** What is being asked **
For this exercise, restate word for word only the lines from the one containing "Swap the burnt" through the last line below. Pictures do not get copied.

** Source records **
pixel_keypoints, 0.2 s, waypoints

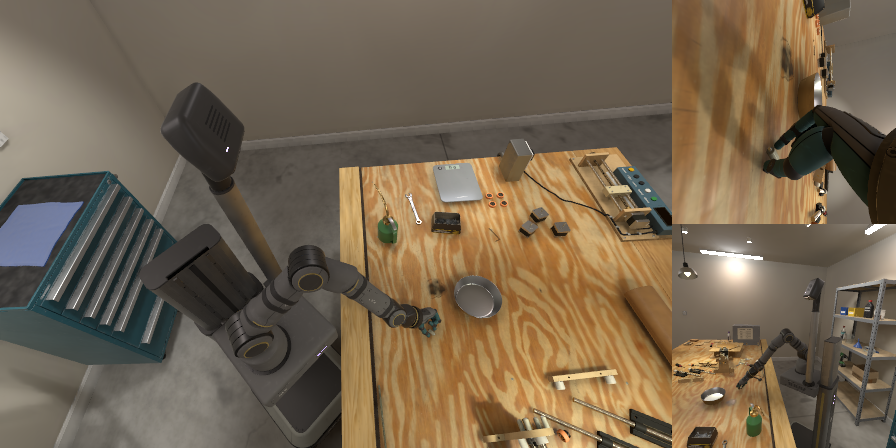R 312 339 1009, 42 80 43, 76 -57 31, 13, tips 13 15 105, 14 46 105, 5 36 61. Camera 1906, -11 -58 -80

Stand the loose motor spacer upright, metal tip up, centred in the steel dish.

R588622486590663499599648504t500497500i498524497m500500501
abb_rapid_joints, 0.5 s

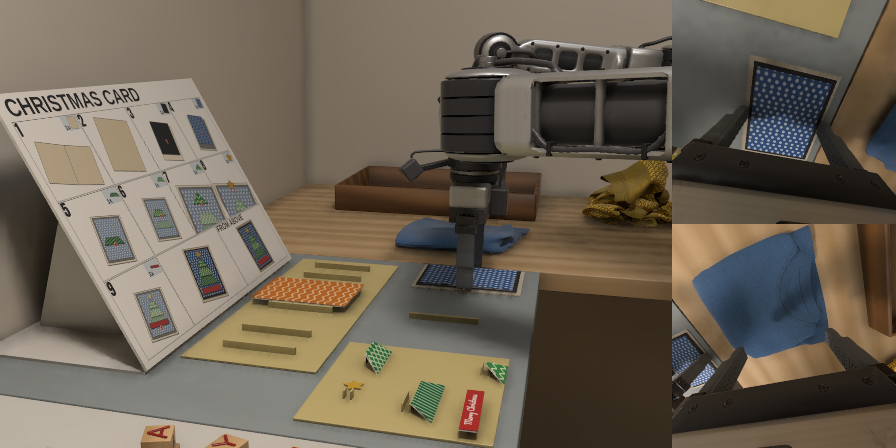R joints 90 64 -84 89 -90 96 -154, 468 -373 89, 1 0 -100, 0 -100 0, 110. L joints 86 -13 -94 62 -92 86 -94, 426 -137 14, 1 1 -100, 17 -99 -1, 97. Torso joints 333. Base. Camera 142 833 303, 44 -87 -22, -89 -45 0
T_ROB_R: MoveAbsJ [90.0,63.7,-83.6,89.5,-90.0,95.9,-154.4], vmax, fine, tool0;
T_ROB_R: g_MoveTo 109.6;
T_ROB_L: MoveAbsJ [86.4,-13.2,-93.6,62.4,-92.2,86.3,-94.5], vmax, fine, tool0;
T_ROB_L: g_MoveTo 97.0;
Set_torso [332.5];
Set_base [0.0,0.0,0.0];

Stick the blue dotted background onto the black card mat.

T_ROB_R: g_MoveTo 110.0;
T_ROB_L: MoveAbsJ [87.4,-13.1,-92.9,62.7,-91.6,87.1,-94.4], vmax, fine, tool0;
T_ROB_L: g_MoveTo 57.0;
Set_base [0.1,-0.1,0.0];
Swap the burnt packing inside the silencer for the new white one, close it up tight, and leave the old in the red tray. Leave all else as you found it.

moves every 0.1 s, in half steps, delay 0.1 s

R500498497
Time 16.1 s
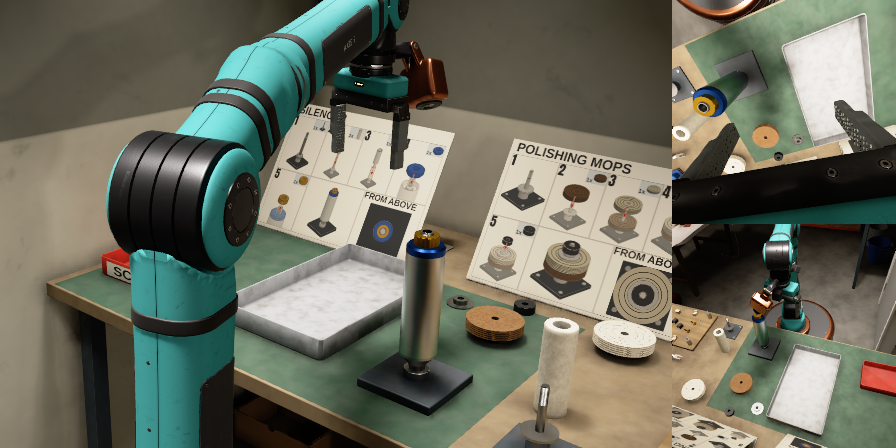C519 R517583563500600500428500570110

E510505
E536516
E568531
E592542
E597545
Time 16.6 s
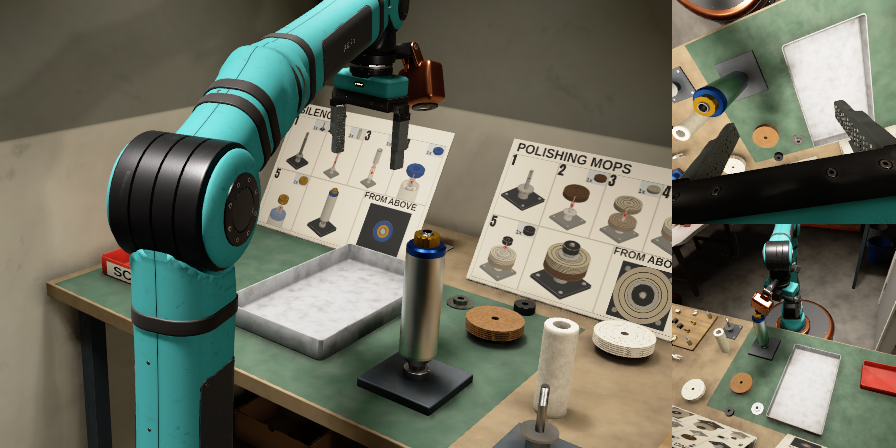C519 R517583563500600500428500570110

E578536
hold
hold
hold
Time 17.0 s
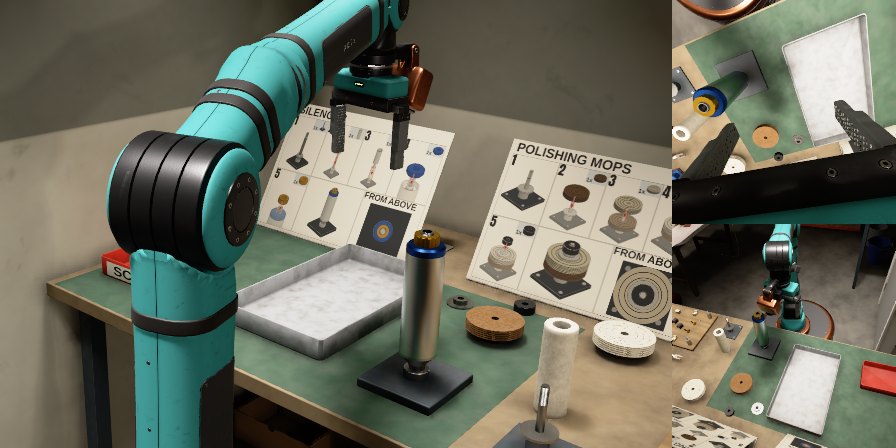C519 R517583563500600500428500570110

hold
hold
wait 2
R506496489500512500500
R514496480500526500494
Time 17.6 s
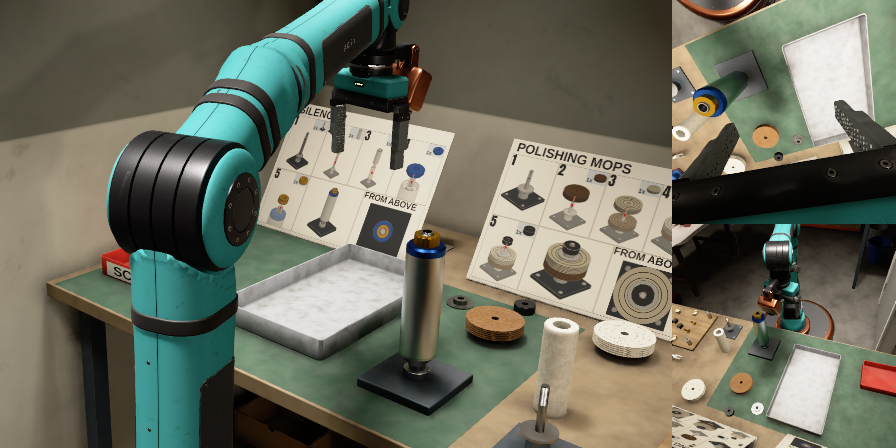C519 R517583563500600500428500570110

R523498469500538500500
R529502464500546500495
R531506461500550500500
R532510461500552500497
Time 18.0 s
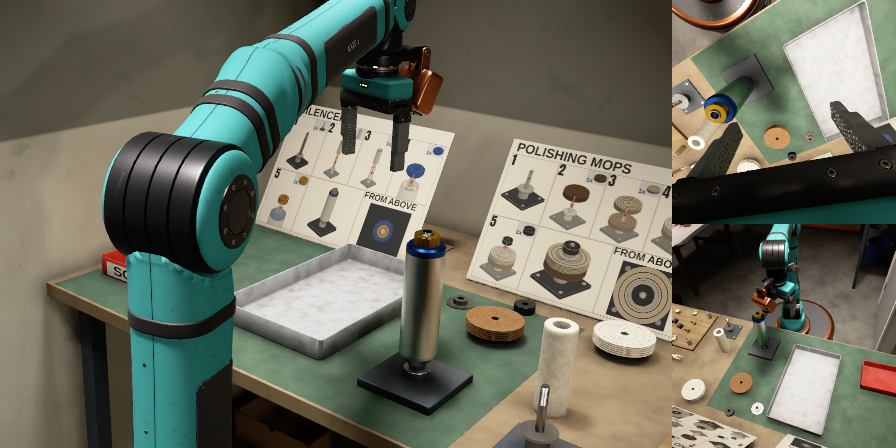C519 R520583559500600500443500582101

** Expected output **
Swap the burnt packing inside the silencer for the new white one, close it up tight, and leave the old in the red tray. Leave all else as you found it.

moves every 0.1 s, in half steps, delay 0.1 s

R500498497
Time 16.1 s
C519 R517583563500600500428500570110

E510505
E536516
E568531
E592542
E597545
Time 16.6 s
C519 R517583563500600500428500570110

E578536
hold
hold
hold
Time 17.0 s
C519 R517583563500600500428500570110

hold
hold
wait 2
R506496489500512500500
R514496480500526500494
Time 17.6 s
C519 R517583563500600500428500570110

R523498469500538500500
R529502464500546500495
R531506461500550500500
R532510461500552500497
Time 18.0 s
C519 R520583559500600500443500582101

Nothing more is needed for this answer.